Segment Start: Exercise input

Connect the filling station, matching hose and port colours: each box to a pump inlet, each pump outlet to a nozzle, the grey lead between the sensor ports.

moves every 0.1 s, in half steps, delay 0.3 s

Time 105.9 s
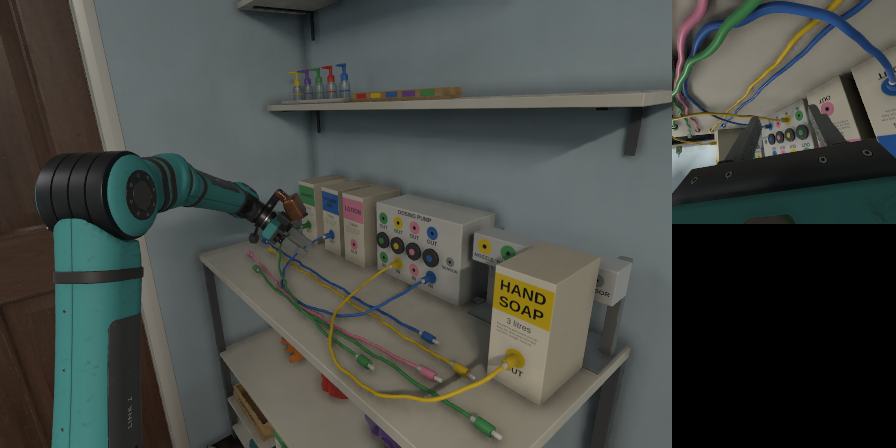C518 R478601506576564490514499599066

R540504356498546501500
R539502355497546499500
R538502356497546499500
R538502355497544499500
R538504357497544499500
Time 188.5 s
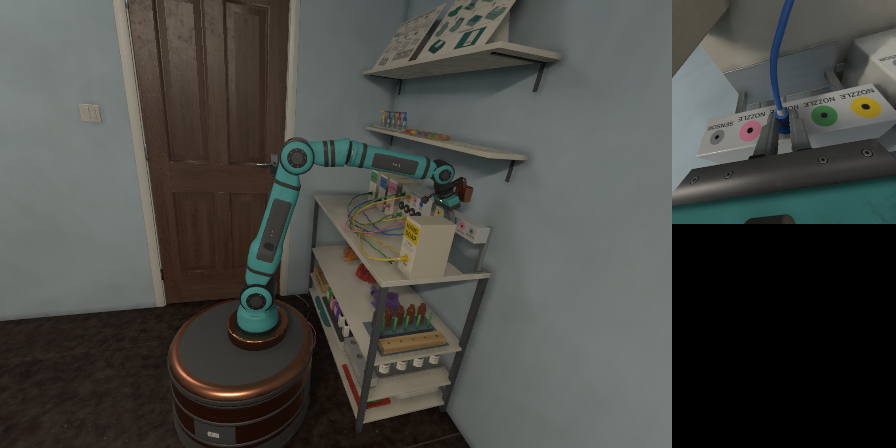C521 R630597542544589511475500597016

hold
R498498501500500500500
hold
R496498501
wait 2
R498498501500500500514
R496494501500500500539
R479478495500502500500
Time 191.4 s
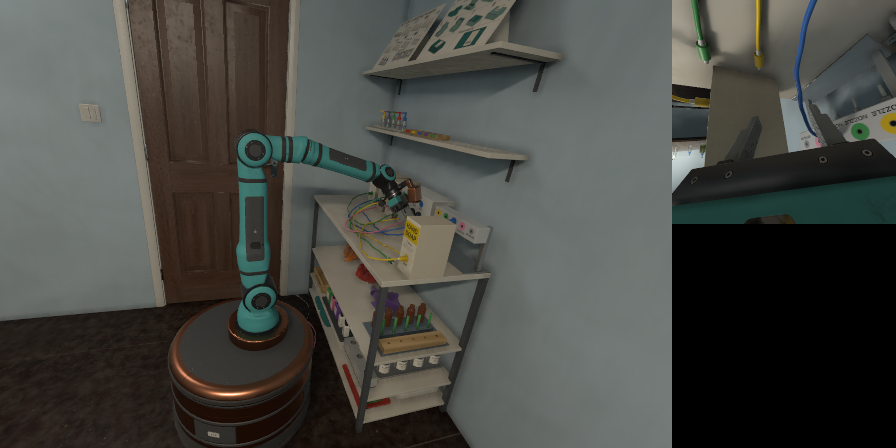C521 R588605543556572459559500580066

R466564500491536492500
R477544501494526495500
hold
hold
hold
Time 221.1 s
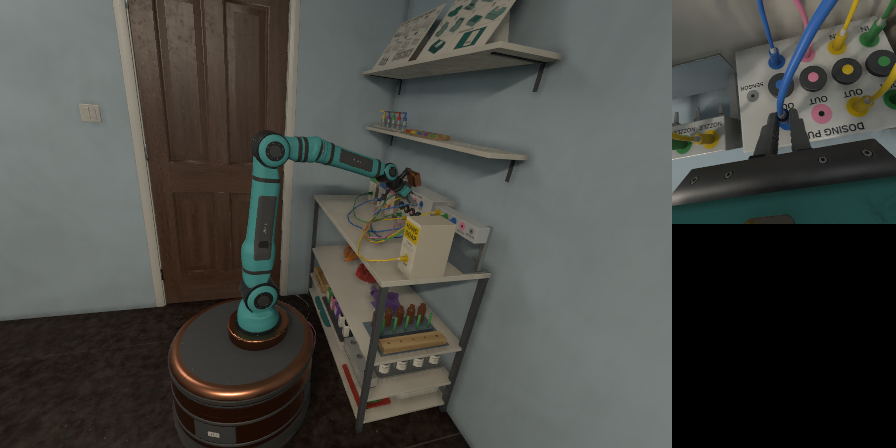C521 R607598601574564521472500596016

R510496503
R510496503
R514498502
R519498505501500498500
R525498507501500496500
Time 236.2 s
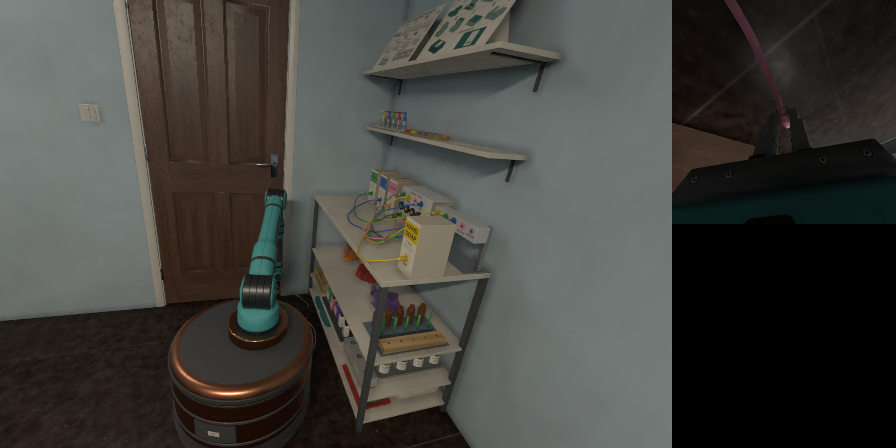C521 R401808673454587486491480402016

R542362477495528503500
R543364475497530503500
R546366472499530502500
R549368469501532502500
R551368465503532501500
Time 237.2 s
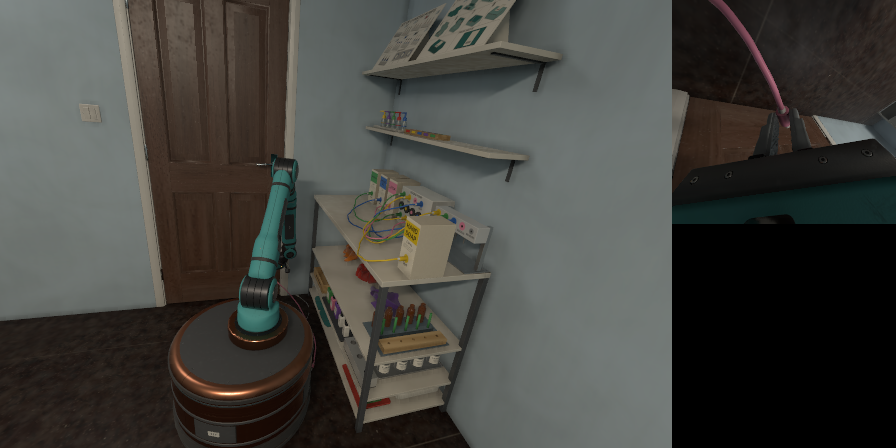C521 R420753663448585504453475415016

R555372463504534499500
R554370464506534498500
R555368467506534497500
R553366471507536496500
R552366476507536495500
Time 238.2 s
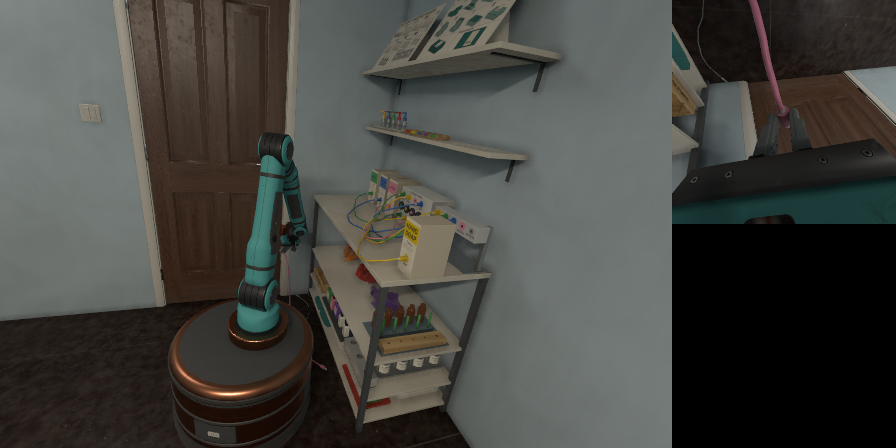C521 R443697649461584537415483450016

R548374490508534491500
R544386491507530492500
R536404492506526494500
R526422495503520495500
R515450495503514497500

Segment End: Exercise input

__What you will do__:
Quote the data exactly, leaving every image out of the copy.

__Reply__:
Connect the filling station, matching hose and port colours: each box to a pump inlet, each pump outlet to a nozzle, the grey lead between the sensor ports.

moves every 0.1 s, in half steps, delay 0.3 s

Time 105.9 s
C518 R478601506576564490514499599066

R540504356498546501500
R539502355497546499500
R538502356497546499500
R538502355497544499500
R538504357497544499500
Time 188.5 s
C521 R630597542544589511475500597016

hold
R498498501500500500500
hold
R496498501
wait 2
R498498501500500500514
R496494501500500500539
R479478495500502500500
Time 191.4 s
C521 R588605543556572459559500580066

R466564500491536492500
R477544501494526495500
hold
hold
hold
Time 221.1 s
C521 R607598601574564521472500596016

R510496503
R510496503
R514498502
R519498505501500498500
R525498507501500496500
Time 236.2 s
C521 R401808673454587486491480402016

R542362477495528503500
R543364475497530503500
R546366472499530502500
R549368469501532502500
R551368465503532501500
Time 237.2 s
C521 R420753663448585504453475415016

R555372463504534499500
R554370464506534498500
R555368467506534497500
R553366471507536496500
R552366476507536495500
Time 238.2 s
C521 R443697649461584537415483450016

R548374490508534491500
R544386491507530492500
R536404492506526494500
R526422495503520495500
R515450495503514497500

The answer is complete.